What Chronic Illness Can Teach Us About Aging

I was very inspired by an article I read on Richard M. Cohen and his wife Meredith Vieira.  Together, they have been living with his chronic illness, multiple sclerosis, for over 25 years and he, now 63 years old, has lived with the knowledge of this disease since he was 25.  According to the article:

Cohen and Vieira long ago decided that, while chronic illness might affect their life together, it wouldn’t define that life.

Although Cohen’s health is deteriorating, both he and Vieira continue to work and have successfully adjusted their working schedule to allow a life together.  Cohen writes books and columns on chronic illness. In his columns, he shares that:

…. the emotional experience of living with a long-term condition is much the same for anyone who has one….

In other words, it is the recognition and acknowledgement of having to live with a chronic disease that is the big hurdle that has to be crossed by everyone who has to face this situation.

“There are so many different diseases, and they do different things to your body,” he says, “But the coping issues that go with these illnesses are remarkably similar”

So his articles focus on the challenges those with chronic illnesses face: working at keeping a positive outlook for the tomorrows in their lives and how to maintain their own self-worth.  Pain and Frustration can act to destroy relationships.

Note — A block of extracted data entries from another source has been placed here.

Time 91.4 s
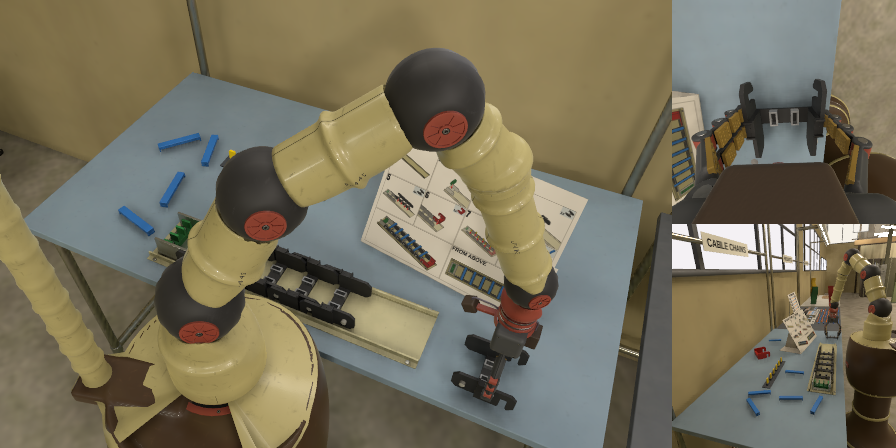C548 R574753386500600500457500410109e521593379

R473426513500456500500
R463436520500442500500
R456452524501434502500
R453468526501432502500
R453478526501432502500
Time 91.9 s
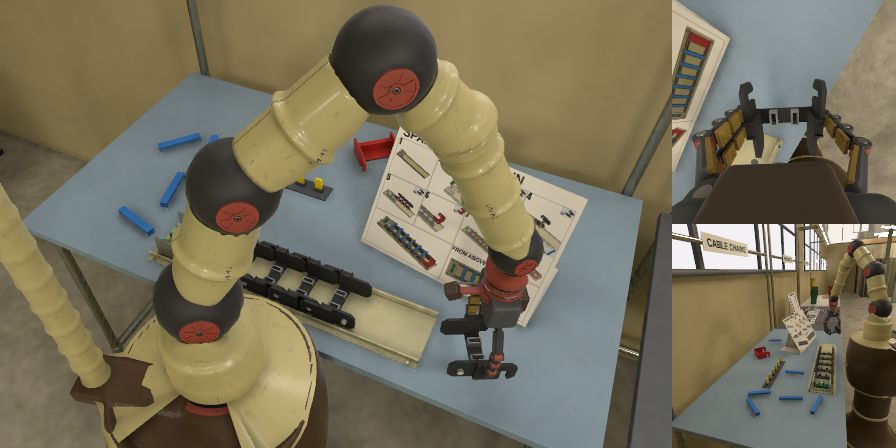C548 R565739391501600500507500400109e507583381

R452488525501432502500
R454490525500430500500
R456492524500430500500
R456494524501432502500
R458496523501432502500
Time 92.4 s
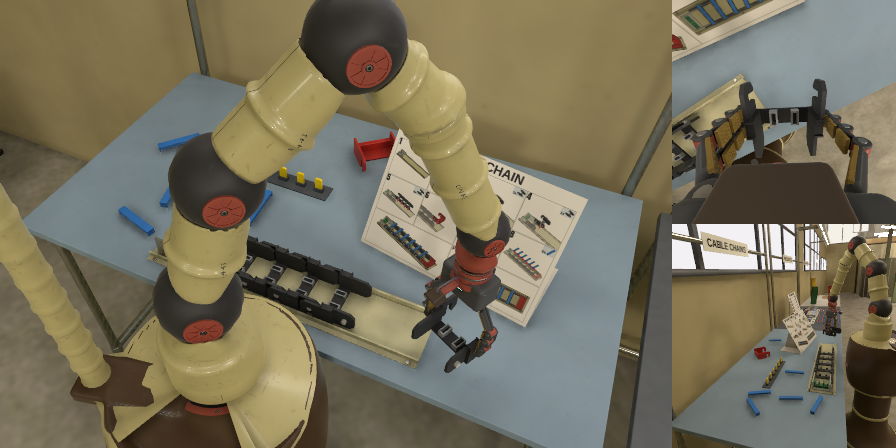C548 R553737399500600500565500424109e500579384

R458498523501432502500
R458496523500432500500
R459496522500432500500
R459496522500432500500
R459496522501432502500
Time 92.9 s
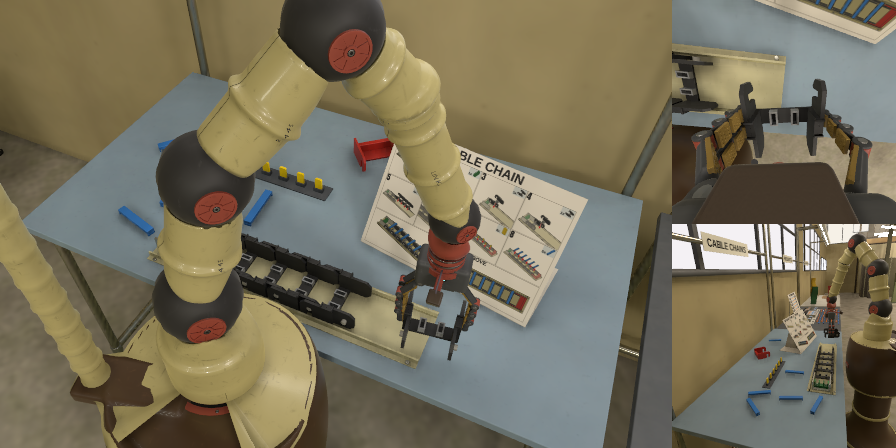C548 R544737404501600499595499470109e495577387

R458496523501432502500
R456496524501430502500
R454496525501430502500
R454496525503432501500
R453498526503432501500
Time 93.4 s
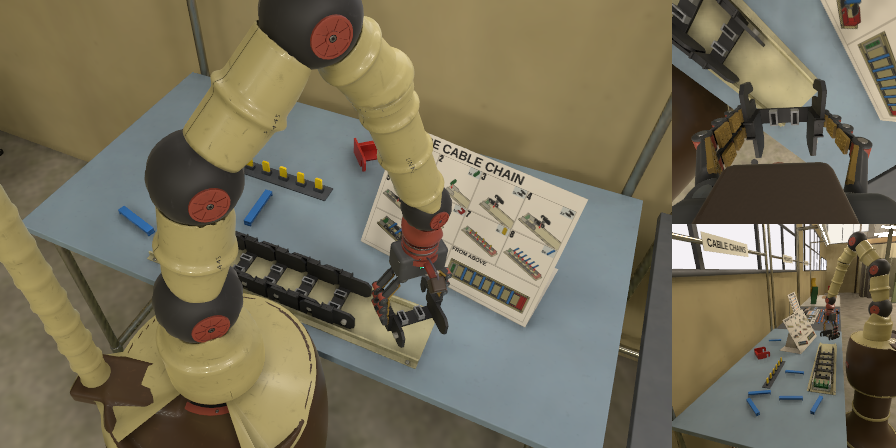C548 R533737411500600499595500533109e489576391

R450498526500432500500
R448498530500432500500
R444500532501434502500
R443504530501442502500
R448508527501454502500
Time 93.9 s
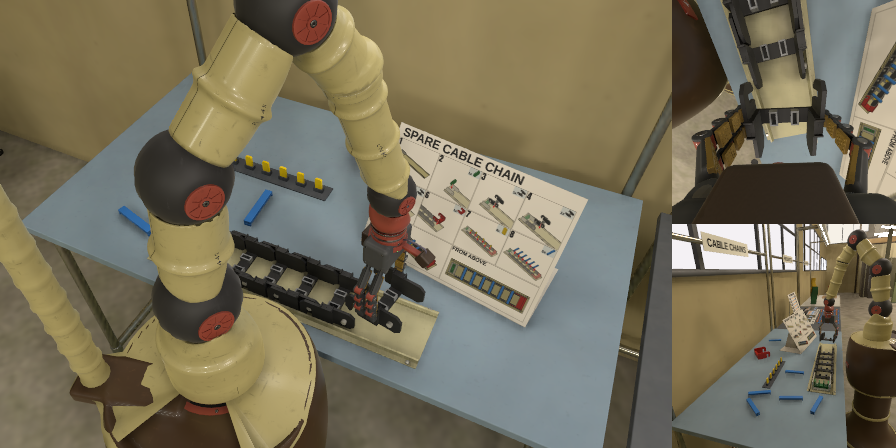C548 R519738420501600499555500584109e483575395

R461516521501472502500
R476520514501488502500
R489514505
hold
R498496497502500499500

Cohen, in his columns, shares advice on how to avoid this outcome.

His favorite coping mechanism is denial of how his chronic illness may encroach on his future.  As he says it:

“I deny the certainty of possible outcomes.”

After an initial adjustment period which may include shock and dealing with the logistics of the diagnosis,  families must learn not to let the disease monopolize the family’s life.  On the other hand, chronic diseases are progressive and with each progressive loss of function, everyone involved has to adjust and re-adjust.

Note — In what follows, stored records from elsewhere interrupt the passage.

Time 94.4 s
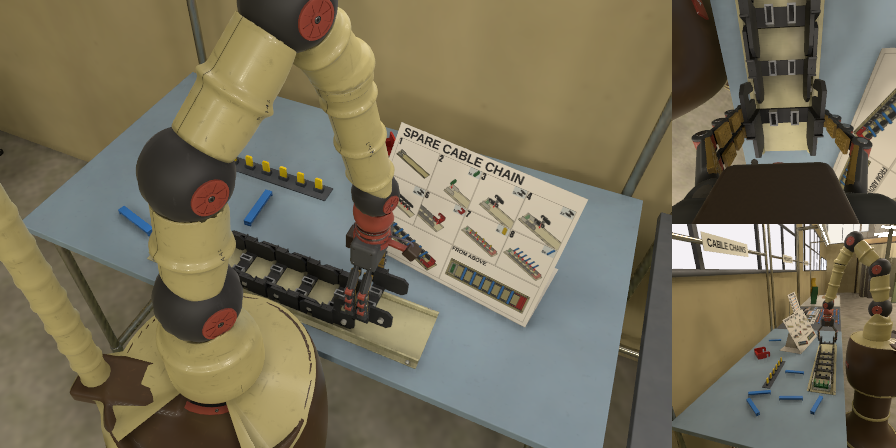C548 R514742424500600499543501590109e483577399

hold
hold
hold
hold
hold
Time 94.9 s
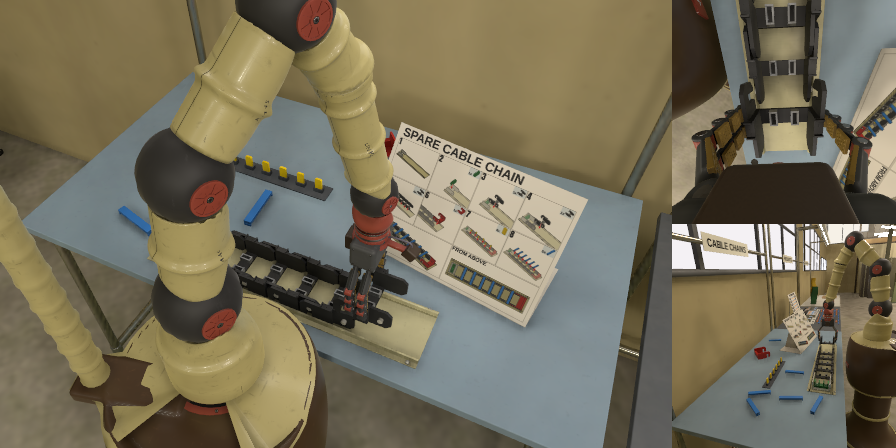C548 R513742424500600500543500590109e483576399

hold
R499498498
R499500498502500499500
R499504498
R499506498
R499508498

Margaret Guroff, the author of this article, points out that there are similarities between chronic illness and aging.

In some ways, the course of a chronic illness parallels the indignities of aging.  Most of us, if we live long enough will realize that we’ve driven our last car or scaled our last fence.

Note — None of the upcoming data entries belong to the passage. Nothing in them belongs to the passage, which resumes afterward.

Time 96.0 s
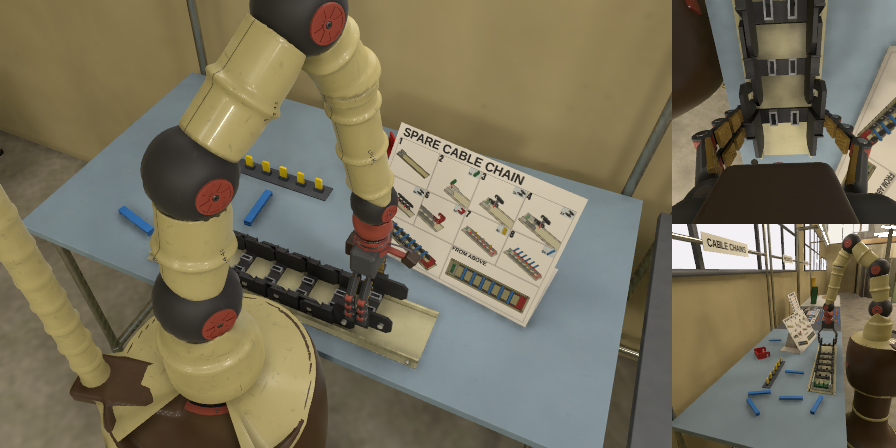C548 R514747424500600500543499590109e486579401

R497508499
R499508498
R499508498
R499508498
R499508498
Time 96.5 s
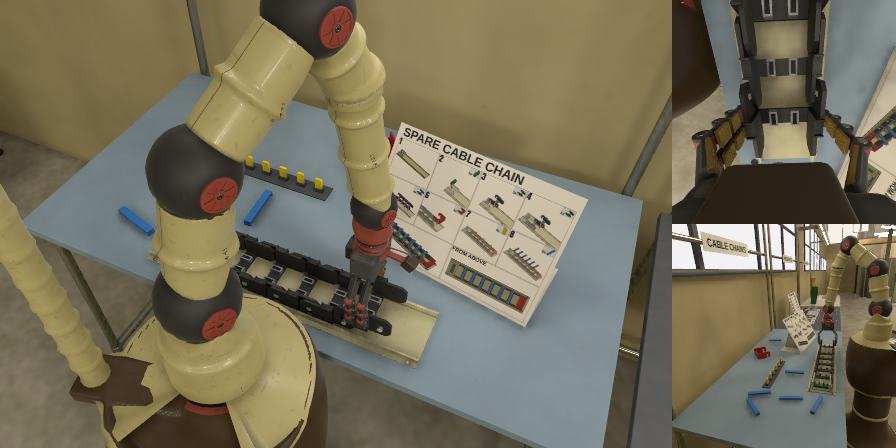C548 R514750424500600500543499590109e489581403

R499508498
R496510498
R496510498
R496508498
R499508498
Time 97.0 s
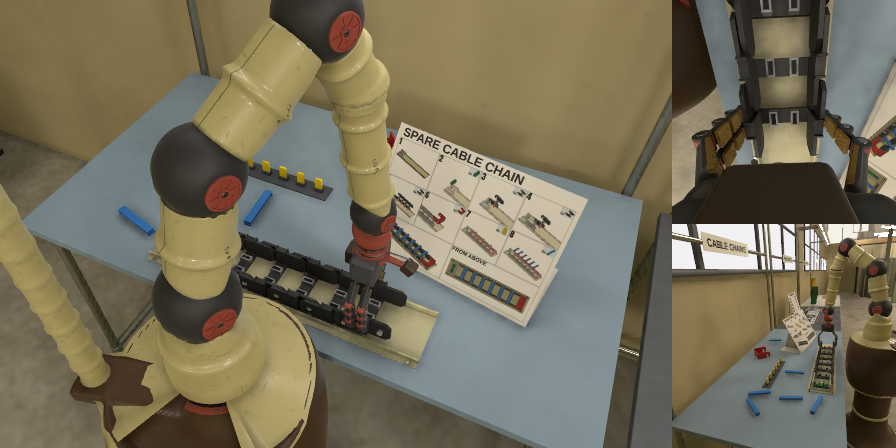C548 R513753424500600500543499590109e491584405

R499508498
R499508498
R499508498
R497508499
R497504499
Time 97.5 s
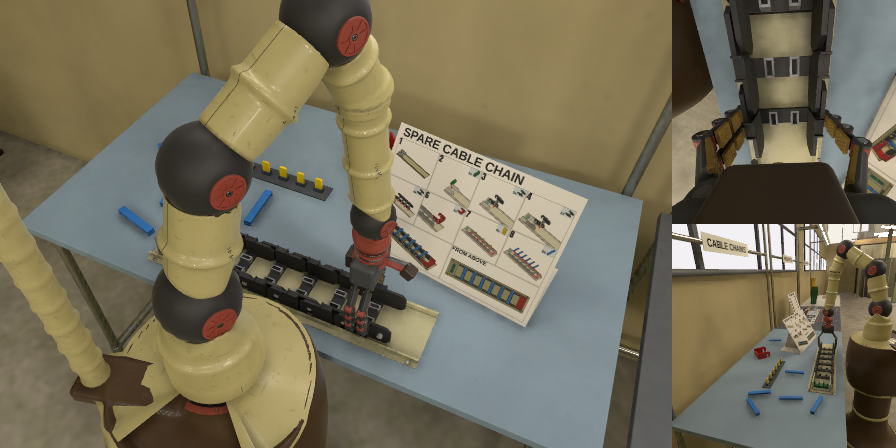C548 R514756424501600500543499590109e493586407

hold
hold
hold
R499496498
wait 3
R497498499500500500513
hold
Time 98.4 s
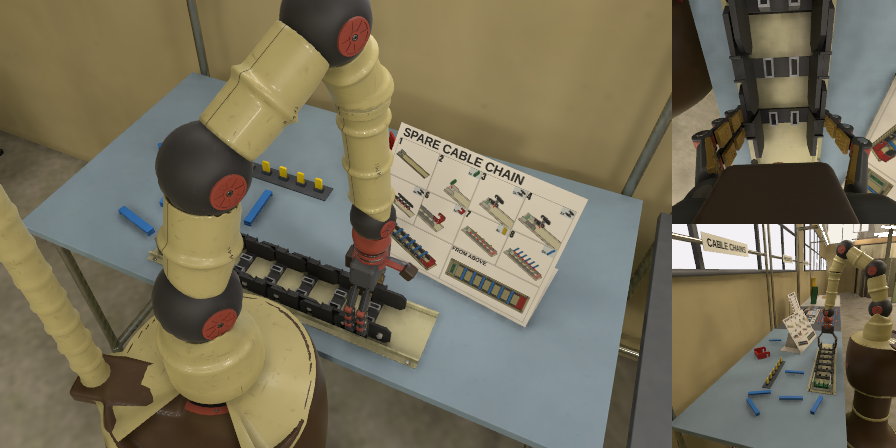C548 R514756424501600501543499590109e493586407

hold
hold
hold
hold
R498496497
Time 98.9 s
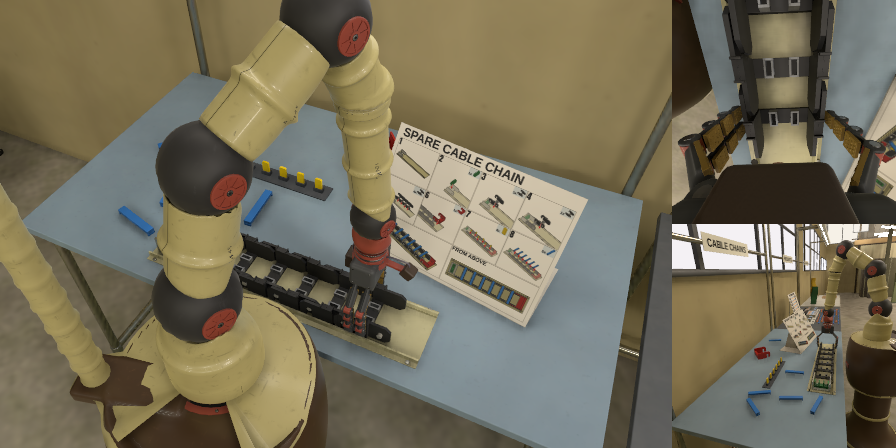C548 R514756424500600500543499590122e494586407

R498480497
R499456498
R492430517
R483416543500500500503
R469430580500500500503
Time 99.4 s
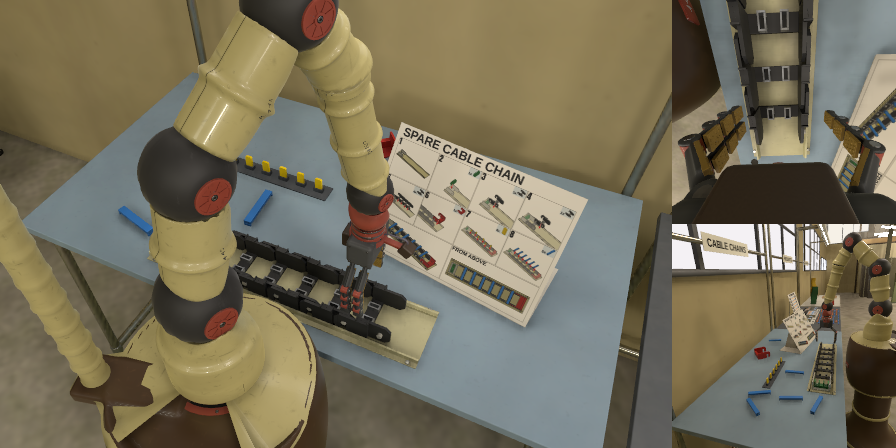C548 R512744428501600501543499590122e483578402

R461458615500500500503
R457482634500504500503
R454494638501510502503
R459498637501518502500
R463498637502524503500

As we age, we start to loose more than we gain.  This can bring about negativity, depression, fear, a sense of uselessness.  But just as Richard M. Cohen points out about chronic illness, how one ages very much depends on one’s attitude and one’s coping mechanisms.  If we spend all our time denying the aging process as a part of our life process, when it starts to happen, we will probably be less prepared when it hits us.  On the other hand, accepting that aging is all part of the life process will enable us to accept those aspects of aging more positively and allow us to be better prepared to cope with it.